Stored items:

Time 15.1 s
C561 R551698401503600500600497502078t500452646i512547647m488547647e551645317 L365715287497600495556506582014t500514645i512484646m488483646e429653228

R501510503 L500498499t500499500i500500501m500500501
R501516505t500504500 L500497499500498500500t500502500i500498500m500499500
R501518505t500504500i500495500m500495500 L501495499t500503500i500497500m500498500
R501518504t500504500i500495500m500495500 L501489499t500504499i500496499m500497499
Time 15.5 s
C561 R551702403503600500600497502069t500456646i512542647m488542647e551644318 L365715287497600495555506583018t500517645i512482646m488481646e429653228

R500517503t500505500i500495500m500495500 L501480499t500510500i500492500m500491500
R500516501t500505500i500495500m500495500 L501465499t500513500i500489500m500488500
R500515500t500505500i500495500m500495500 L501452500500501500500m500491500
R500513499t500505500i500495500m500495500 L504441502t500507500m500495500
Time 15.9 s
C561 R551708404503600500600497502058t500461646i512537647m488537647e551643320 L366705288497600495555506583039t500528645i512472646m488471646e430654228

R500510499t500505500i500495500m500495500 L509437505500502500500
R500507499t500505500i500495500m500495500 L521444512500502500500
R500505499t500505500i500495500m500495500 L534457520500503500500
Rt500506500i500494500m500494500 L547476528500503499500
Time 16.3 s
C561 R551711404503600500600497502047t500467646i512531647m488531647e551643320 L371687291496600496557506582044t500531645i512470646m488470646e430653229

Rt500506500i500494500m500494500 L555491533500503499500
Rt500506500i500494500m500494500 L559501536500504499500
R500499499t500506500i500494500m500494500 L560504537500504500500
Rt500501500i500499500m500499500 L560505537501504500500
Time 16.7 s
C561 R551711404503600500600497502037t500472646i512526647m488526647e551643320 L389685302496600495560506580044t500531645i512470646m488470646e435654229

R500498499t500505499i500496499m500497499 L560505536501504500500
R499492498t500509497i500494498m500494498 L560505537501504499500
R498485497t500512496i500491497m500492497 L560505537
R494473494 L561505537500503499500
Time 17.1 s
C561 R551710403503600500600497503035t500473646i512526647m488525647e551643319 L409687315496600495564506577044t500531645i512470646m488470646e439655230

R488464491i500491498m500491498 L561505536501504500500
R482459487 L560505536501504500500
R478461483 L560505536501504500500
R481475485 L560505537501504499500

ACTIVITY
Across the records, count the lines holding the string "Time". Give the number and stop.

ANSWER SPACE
6